12. The aerial suspicious analysis (ASANA) system of claim 1, wherein the fourteen key-points are annotated on the human body as Facial Region (P1—Head region, P2—Neck), Arms Region (P3—Right shoulder, P4—Right Elbow, P5—Right Wrist, P6—Left Shoulder, P7—Left Elbow, P8—Left Wrist) and Legs Region (P9—Right Hip, P10—Right Knee, P11—Right Ankle, P12—Left Hip, P13—Left Knee, P14—Left Ankle).

13. A method for identifying suspicious individuals in public areas or in a controlled environment, the method comprising:

capturing/recording one or more aerial images using one or more drones;

performing analysis on the aerial images for extracting features from the captured/recorded image;

detecting individuals using a YOLO detector;

pose estimation of the individuals using a ScatterNet Hybrid Deep Learning (SHDL) Network;

identifying fourteen key-points of a human body to form a skeleton structure of the detected individuals; and

classifying of the estimated pose using a three dimensional (3D ResNet for determining whether the suspicious individuals exist in the estimated pose,

wherein the ScatterNet Hybrid Deep Learning (SHDL) Network is trained with an Aerial Violent Individual (AVI) Dataset to perform analysis of the identified key-points, and the 3D ResNet is trained on the estimated skeletons for at least five suspicious or violent activities (Punching, Stabbing, Shooting, Kicking, and Strangling) and one neutral activity, in the Aerial Violent Individual (AVI) Dataset, to perform multi-class classification

14. The method of claim 13, further includes monitoring such as but limited to criminal activities, abnormal events or incidents by the individuals.
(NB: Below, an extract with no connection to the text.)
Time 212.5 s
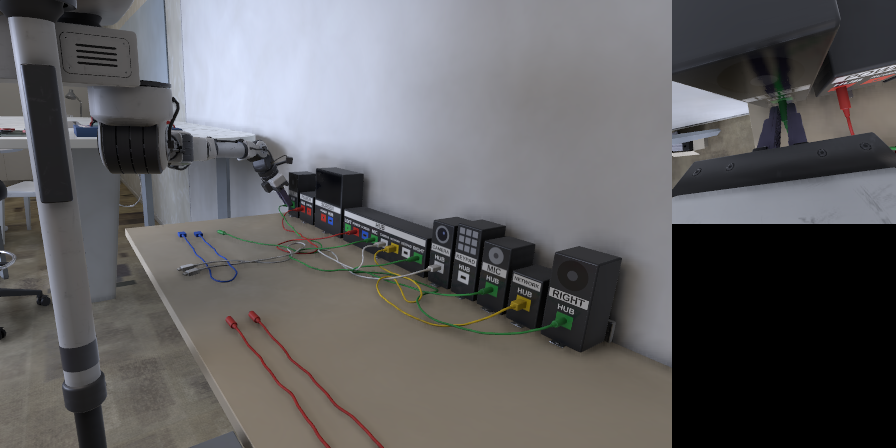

15. The method of claim 13, further includes monitoring a coverage area to detect incidents occurring within and/or approximate to the coverage area and responding to these incidents.

16. The method of claim 13, wherein a processing device for onboard processing or processing on a cloud server for performing computations in real-time for identifying the suspicious individuals.

17. The method of claim 13, wherein includes identifying the suspicious individuals from a Aerial Violent Individual (AVI) Dataset, where the Aerial Violent Individual (AVI) Dataset consist of thousands of individuals engaged in one or more suspicious or violent activities such as but not limited to Punching, Stabbing, Shooting, Kicking, Strangling Pushing, Shoving, Grabbing, Slapping, Physically assaulting, Hitting etc.

18. The method of claim 13, wherein the ScatterNet Hybrid Deep Learning (SHDL) uses orientations of limbs to estimate the pose of the individuals.

19. The method of claim 13, wherein the 3D ResNet uses the estimated poses to identify the suspicious individuals.

20. The method of claim 13, wherein the fourteen key-points are annotated on the human body as Facial Region (P1—Head region, P2—Neck), Arms Region (P3—Right shoulder, P4—Right Elbow, P5—Right Wrist, P6—Left Shoulder, P7—Left Elbow, P8—Left Wrist) and Legs Region (P9—Right Hip, P10—Right Knee, P11—Right Ankle, P12—Left Hip, P13—Left Knee, P14—Left Ankle).